[89] The Negro in Africa and America, 88, 89. Italics mine, again.

[90] Uncle Tom’s Cabin and Key, Riverside ed., vol. i. p. xviii.

[91] These quotations from The Author’s Introduction, Riverside ed., lviii, lix. The last sentence italicized by me.

[92] Tremont Temple Lecture, Stephens, War between the States, vol. i. 641. The italics are mine.
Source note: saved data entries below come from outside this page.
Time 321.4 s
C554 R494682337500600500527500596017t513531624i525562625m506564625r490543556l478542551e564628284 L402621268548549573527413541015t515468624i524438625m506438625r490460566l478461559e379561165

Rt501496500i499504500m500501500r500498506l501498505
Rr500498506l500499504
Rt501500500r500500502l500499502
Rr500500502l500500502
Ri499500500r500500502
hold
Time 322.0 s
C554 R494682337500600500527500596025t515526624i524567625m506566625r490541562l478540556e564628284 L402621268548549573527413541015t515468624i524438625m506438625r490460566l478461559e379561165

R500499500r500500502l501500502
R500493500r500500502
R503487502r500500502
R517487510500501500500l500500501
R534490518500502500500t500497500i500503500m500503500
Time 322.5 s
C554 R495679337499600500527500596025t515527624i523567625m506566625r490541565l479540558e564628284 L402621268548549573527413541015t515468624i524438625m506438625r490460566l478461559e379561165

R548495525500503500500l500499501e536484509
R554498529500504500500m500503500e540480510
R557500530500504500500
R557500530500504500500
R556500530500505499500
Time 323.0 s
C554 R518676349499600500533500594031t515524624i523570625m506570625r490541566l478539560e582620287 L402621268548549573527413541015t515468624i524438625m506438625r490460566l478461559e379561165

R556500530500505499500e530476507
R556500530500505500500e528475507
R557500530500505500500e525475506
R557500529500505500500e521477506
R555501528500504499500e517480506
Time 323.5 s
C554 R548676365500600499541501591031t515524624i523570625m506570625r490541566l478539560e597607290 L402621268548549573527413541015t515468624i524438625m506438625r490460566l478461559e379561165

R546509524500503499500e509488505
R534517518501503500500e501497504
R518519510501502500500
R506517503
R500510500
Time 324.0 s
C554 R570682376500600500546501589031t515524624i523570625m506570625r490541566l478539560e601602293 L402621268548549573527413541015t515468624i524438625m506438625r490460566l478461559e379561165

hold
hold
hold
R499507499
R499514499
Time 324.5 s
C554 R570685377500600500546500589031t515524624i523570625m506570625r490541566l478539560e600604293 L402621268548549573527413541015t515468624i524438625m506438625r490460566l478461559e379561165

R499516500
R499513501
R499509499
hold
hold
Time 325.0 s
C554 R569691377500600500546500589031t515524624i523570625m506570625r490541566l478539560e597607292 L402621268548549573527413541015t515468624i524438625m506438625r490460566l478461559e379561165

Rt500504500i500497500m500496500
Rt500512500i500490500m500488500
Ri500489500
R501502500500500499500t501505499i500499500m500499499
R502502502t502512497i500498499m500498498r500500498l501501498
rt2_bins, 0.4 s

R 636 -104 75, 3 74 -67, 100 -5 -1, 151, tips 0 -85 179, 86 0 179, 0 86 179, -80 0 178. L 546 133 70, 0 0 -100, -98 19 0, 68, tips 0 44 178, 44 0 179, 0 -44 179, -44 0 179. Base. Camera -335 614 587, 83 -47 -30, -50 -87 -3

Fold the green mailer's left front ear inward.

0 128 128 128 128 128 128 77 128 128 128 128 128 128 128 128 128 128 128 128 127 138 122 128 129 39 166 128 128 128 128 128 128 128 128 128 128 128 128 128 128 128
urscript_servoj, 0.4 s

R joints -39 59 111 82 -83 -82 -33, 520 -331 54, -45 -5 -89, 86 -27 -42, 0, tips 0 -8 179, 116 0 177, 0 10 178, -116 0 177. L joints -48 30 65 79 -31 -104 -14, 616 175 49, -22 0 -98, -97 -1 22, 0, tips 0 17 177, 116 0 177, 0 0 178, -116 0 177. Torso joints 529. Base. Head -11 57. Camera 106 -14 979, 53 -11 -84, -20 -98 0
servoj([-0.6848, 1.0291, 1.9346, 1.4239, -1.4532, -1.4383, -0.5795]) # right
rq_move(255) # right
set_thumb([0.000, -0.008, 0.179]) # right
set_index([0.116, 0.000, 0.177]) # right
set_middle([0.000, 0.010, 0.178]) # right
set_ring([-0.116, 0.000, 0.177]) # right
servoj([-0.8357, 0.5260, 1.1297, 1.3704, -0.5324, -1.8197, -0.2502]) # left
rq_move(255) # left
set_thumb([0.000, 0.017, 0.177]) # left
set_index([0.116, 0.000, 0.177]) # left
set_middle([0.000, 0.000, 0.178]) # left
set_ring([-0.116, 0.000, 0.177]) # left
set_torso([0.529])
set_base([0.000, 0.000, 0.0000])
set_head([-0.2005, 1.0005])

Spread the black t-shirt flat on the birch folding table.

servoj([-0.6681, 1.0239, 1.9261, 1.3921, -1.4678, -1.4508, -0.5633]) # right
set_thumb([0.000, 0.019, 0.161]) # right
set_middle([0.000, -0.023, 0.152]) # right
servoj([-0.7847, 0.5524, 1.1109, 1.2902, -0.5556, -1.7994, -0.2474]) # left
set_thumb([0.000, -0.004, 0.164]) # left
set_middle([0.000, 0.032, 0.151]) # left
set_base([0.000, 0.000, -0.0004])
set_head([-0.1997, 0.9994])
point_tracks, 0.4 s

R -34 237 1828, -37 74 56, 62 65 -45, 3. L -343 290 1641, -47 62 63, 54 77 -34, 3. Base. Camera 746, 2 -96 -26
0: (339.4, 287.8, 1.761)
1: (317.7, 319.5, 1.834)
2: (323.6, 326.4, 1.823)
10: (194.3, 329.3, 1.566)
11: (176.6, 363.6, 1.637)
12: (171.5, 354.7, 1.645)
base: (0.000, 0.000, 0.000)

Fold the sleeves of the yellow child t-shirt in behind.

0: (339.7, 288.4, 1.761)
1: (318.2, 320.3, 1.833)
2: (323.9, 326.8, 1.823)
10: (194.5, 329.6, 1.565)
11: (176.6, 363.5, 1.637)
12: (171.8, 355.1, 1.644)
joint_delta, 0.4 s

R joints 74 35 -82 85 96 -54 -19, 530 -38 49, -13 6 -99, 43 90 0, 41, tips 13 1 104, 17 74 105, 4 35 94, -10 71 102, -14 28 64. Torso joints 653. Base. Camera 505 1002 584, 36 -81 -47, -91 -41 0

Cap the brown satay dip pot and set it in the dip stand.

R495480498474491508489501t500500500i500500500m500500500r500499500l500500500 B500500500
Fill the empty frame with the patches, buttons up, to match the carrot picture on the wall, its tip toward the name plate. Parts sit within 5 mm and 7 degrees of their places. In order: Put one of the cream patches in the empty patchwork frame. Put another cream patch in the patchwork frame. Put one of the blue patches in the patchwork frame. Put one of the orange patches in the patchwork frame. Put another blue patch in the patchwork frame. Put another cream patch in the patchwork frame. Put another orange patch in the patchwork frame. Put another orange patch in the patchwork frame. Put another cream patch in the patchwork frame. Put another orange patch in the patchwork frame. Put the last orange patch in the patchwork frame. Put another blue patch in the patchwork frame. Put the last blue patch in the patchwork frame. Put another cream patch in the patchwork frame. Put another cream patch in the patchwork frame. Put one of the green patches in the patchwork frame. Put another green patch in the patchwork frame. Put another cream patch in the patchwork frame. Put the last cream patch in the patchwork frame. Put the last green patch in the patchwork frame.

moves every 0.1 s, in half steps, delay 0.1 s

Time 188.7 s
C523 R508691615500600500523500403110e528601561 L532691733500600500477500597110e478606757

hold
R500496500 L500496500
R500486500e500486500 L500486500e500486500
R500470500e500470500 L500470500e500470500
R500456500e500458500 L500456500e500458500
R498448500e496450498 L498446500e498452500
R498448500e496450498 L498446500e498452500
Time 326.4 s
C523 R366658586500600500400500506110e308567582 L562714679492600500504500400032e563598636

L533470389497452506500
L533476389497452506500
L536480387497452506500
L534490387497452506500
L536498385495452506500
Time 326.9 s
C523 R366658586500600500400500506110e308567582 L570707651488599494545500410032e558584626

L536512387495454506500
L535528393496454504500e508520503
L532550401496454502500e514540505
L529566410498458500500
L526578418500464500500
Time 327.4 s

[93] Professor DuBois, born in 1868, in New England, whose writings show that his mind has been soaked to saturation in abolition misstatement and bitterness, and that consequently he is utterly unfamiliar with either the average negro slave of the south and the conditions and effects of slavery in the section, attributes the present unchastity of the negroes to the frequent separation of man and wife by the master. Here is what he says:

“The plague-spot in sexual relations is easy marriage and easy separation. This is no sudden development, nor the fruit of emancipation. It is the plain heritage from slavery. In those days Sam, with his master’s consent, took up with Mary. No ceremony was necessary, and in the busy life of the great plantations of the Black Belt it was usually dispensed with. If now the master needed Sam’s work in another part of the same plantation, or if he took a notion to sell the slave, Sam’s married life with Mary was usually unceremoniously broken, and then it was clearly to the master’s interest to have both of them take new mates. This widespread custom of two centuries has not been eradicated in thirty years.” The Souls of Black Folk, 142.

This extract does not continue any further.